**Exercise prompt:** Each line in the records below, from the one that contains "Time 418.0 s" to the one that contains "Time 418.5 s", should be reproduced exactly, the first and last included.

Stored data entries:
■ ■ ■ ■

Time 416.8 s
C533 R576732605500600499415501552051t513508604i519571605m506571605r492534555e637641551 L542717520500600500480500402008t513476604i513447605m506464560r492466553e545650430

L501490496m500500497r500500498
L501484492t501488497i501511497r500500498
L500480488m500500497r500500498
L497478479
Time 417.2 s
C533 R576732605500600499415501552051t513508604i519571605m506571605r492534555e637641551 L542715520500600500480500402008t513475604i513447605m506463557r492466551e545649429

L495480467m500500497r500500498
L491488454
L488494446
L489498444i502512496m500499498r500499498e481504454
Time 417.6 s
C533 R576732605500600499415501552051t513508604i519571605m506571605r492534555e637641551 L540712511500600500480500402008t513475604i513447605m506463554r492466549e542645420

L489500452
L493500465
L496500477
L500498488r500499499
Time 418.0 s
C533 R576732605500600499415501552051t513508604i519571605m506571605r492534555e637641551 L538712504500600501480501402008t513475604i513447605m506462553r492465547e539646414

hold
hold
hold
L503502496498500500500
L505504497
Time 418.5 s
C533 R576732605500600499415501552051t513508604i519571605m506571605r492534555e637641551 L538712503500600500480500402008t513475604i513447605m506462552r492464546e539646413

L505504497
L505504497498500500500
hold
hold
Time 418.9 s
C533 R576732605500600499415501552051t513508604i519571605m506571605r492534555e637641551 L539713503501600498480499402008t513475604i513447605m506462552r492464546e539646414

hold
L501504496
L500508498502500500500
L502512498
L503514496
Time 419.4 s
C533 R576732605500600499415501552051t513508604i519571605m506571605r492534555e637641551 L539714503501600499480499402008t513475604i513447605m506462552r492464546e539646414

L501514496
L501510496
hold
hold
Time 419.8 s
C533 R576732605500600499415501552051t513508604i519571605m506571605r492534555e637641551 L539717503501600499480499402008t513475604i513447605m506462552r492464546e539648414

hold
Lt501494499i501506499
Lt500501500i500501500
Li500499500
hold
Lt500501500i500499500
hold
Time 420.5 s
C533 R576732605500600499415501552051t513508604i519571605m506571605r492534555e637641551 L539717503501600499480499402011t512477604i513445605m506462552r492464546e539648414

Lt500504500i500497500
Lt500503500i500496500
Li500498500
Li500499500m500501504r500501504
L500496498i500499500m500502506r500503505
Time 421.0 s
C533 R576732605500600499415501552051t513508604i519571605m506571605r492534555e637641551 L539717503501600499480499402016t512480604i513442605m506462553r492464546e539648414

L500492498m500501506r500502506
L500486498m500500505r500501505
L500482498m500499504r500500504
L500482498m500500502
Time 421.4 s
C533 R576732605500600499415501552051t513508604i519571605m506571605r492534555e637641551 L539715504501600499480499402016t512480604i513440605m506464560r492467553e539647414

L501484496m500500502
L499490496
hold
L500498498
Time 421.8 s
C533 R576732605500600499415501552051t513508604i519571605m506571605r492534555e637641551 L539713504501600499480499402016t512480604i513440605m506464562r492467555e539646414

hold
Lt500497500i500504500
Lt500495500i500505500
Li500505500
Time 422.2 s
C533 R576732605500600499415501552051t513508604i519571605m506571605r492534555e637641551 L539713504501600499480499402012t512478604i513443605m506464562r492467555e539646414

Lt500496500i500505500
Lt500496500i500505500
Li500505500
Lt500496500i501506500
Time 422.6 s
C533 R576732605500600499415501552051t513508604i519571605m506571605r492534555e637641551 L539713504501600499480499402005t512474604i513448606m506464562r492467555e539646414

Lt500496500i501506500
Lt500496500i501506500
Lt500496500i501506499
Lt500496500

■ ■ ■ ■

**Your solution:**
Time 418.0 s
C533 R576732605500600499415501552051t513508604i519571605m506571605r492534555e637641551 L538712504500600501480501402008t513475604i513447605m506462553r492465547e539646414

hold
hold
hold
L503502496498500500500
L505504497
Time 418.5 s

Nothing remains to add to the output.